當時正是美國獨立戰爭期間,法國艦隊雖敗了,但拖住了英軍,美國獨立戰爭在法國的幫助下勝利了。但法國可慘了。法國為了戰爭都快破產了,隻好加稅,結果造成了1789年的法國大革 命。路易十六先是成了“市民”(法國大革命中大家不叫“同誌”某某,而叫“Citizen”某某),後來以叛國罪給鍘了。英國比法國好不到哪兒去,債台也不比法國的矮,但是沒鬧革命。可能是因為法國比英國多了一個會“作”的王後。
“勝利號”成了英國皇家海軍的驕傲,象征,也是吉祥物。後來成了博物館,但一直到現在也沒退役,到不久前還是皇家海軍第二司令(Second Sea Lord)的旗艦,是世界上現役的最老軍艦。據說1830’s年代,當時的皇家海軍第一司令一天在回家路上和太太說他剛簽署了命令要拆掉“勝利號”(估計他成心和第二司令起膩),他太太一聽,當即淚如泉湧(太喜歡Nelson了,雖然他都死20多年了),立馬脅迫丈夫回司令辦公室把命令取消了(“這個隊伍是你當家,可是皇軍要當你的家!”)。
從2012年10月開始,“勝利號”成了皇家海軍第一司令(First Sea Lord,是海軍最高級別職業軍官,也有譯成“第一海務大臣“的)的旗艦(第一司令橫不能把自己的旗艦拆了吧?),現停泊在英國南部的樸次茅斯(Portsmouth),有機會可以去看看。
20世紀的美國畫家魏斯(就是畫Christnia's World的那位)據說就把自己在緬因州海邊的畫室裝修成了“勝利號”上的房間。
2014年講物理學家霍金的電影“The Theory of Everything”中,霍金學藝術的女朋友第一次去霍金家,和未來的老丈人談起Turner的畫,霍金他爹說Turner的畫都象是“剛下完雨”。
HMS Téméraire號被拖往錨地準備拆毀(The Fighting Téméraire tugged to her last Berth to be broken, 1839)
這幅畫的是一艘參加過“特拉法爾加海戰”的軍艦HMS Téméraire號在1838年被拖往錨地準備拆毀的畫麵。
同時代的另一位英國風景畫家康斯坦丁(Constable)畫的風景都是很安詳,恬靜,和特納的畫正好相反。
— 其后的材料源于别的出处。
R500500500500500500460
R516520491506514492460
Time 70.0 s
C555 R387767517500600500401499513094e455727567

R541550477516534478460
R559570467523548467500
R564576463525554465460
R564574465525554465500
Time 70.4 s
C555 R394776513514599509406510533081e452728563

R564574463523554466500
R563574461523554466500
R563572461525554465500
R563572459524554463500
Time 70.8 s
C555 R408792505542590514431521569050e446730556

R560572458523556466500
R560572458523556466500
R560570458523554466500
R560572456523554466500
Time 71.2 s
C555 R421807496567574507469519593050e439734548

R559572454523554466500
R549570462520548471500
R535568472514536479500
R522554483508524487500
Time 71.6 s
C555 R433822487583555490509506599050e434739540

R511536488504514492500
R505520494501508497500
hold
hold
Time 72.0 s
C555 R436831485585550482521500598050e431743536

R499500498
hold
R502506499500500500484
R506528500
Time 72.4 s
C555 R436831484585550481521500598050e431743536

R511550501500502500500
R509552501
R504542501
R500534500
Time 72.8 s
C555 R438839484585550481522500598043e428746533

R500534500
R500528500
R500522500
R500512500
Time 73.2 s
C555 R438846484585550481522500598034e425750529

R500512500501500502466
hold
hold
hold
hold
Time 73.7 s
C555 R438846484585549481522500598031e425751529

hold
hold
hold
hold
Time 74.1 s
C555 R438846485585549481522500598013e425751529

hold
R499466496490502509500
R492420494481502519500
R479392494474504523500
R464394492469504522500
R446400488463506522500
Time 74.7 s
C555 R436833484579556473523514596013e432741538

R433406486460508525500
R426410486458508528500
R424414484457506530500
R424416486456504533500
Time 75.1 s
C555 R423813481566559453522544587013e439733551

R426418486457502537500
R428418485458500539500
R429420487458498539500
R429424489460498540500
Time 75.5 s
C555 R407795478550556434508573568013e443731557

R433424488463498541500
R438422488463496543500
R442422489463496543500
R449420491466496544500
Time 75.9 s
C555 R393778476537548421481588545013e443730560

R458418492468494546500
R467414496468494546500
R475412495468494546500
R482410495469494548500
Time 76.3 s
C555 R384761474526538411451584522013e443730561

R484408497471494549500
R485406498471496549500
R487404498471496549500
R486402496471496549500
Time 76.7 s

他們二人很少也可能就沒交談過。曾經在一次畫展上,特納在康斯坦丁參展的畫前凝視了一會兒,然後回到自己參展的畫前,在上麵加了一小塊紅色。也是2014年,英法德合拍了傳記電影"Mr. Turner",其中有這一情節(我在4月份去巴黎的航班上看了這部電影)。
特納的暴風驟雨的畫和康斯坦丁的恬靜田園的畫放在一起看特別有意思,真是兩個極端。
這裏是之前在“世界風情“壇發貼的鏈接,
bbs.wenxuecity.com/travel/465301.html
據說康斯坦布爾隨後進來,看了那個紅點,說,“。。。他來過了,還放了一槍”
‘霍金學藝術的女朋友第一次去霍金家,和未來的老丈人談起Turner的畫,霍金他爹說Turner的畫都象是“剛下完雨”。’
女朋友的爹,才是未來的老丈人。